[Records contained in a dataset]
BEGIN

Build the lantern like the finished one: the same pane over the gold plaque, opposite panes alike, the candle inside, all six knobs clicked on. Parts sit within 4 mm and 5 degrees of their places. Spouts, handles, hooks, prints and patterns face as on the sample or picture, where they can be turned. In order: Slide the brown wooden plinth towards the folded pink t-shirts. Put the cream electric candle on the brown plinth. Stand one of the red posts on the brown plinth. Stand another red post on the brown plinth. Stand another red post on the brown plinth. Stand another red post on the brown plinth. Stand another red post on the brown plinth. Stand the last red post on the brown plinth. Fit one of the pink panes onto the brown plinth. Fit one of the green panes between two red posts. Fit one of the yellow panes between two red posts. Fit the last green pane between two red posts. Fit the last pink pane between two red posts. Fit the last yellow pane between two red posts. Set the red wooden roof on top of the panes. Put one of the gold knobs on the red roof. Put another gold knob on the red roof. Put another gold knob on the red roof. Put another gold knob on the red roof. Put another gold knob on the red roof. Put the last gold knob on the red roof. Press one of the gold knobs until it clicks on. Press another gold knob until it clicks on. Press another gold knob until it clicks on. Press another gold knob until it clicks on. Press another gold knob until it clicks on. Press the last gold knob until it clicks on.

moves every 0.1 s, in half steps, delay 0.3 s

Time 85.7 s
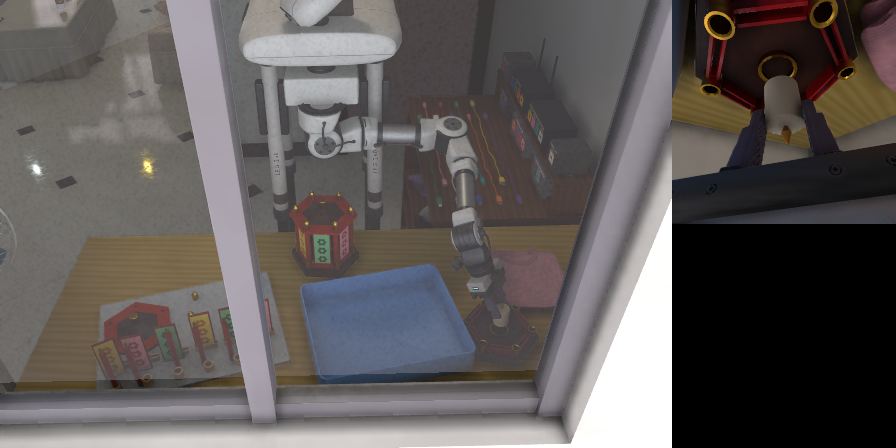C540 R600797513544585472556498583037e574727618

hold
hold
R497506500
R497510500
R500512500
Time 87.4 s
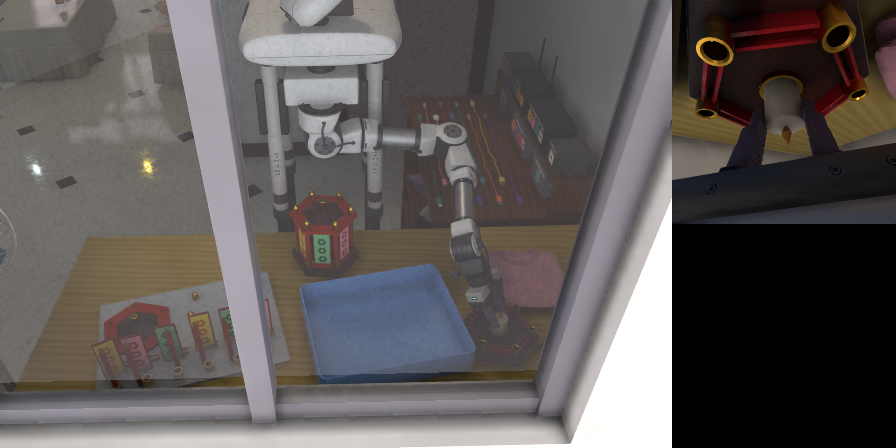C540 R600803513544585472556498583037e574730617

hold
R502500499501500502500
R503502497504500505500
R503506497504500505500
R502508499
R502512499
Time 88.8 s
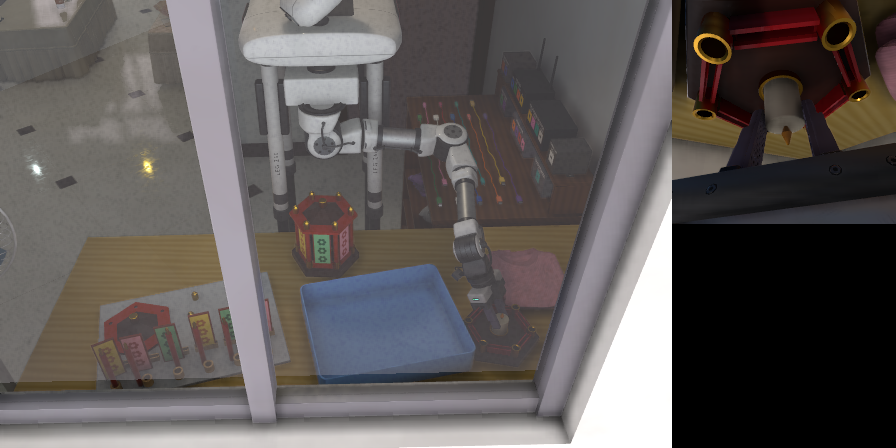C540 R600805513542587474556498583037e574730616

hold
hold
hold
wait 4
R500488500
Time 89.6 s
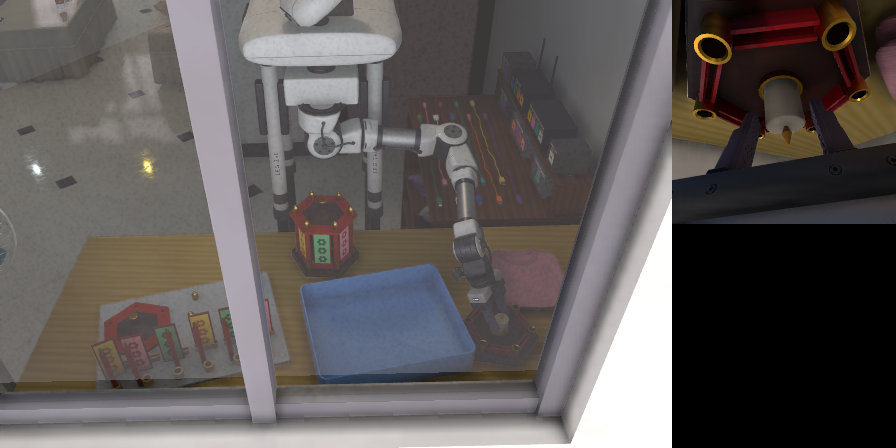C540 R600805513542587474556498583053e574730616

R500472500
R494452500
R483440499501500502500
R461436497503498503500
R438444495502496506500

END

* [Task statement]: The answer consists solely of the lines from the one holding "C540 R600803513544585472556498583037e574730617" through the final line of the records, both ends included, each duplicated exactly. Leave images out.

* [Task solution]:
C540 R600803513544585472556498583037e574730617

hold
R502500499501500502500
R503502497504500505500
R503506497504500505500
R502508499
R502512499
Time 88.8 s
C540 R600805513542587474556498583037e574730616

hold
hold
hold
wait 4
R500488500
Time 89.6 s
C540 R600805513542587474556498583053e574730616

R500472500
R494452500
R483440499501500502500
R461436497503498503500
R438444495502496506500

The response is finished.